2017/11/23
米大手資産運用会社ステート・ストリート・グローバル・アドバイザーズは15日、議決権行使を通じて取締役に女性がいない企業に起用を促すための指針を、日本企業にも適用すると発表した。これまで米国、英国、オーストラリアの上場企業に同指針を適用していたが、このほど日本とカナダにも広げることを決めた。
同社では「取締役会ダイバーシティ指針」を設定し、上場企業の取締役に女性起用を促進するよう要請している。今年3月に、米・英・豪に本社がある約600社に書面を送り、取締役会に女性役員や女性役員候補がいない場合、株主総会で取締役の選任議案に反対を投じると表明した。その時点では日本企業は独立性の高い社外取締役の選任を増やすことが課題として、指針の対象から外していた。

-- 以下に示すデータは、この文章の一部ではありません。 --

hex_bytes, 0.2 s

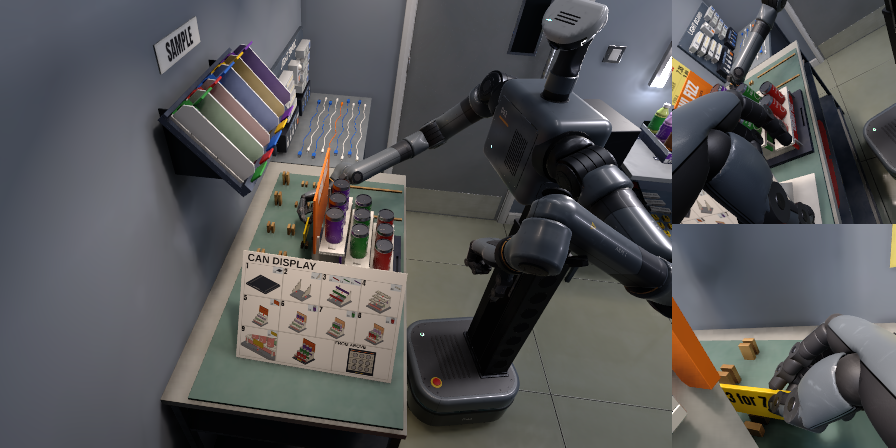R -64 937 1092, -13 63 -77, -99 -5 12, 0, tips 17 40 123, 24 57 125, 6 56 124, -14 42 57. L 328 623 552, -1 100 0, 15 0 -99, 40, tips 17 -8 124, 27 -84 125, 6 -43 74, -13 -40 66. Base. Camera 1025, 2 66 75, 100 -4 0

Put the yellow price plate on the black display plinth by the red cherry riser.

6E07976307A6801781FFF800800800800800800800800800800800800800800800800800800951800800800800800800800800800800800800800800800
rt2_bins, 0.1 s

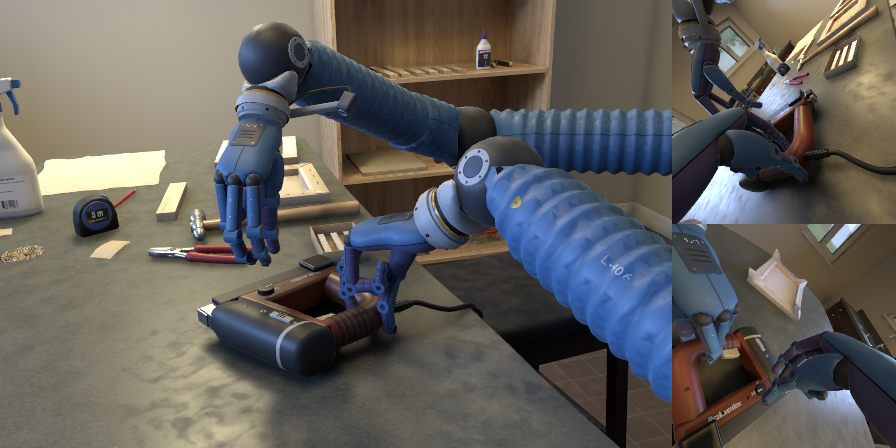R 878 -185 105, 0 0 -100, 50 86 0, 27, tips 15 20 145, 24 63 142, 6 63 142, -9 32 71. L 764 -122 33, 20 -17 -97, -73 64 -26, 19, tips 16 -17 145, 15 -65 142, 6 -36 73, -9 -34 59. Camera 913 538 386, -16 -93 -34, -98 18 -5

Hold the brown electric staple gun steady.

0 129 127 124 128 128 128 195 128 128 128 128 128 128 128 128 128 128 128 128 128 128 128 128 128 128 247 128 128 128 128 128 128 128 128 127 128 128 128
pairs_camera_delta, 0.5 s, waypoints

今回、日本とカナダにもこの指針を適用し、2018年に両国の1200社以上に、女性取締役起用の指針を提示することを目指す。ステート・ストリートによると、日本では東証株価指数(TOPIX)500を構成する企業の55%、カナダ・トロント証券取引所に上場する企業700社の40%で女性取締役が一人もいないという。
(日本経済新聞 11月18日)
女性社長や女性役員という言葉がすでに時代遅れなのだが、あえて“女性”を付けざるをえないほど登用が不十分なのだろう。少なくとも日本では不十分である。
要職への女性登用に対しては、男性側から(逆差別ではないか)という悲憤慷慨も上がっているようだが、長年にわたって、実績が同等なら男性が優遇されつづけてきた。下駄を履かせてもらったのである。この歴史を修正するには、しばらくの間は、女性に下駄を履かせてもよいのではないか。男性は不平等による優遇に受けてきた歴史を振り返って、女性に負けないように奮闘すればよい。
ステート・ストリート・グローバル・アドバイザーズの「取締役会ダイバーシティ指針」が浸透すれば、女性役員を対象に据えた人材スカウト、経営幹部養成セミナーなどが花盛りになるだろう。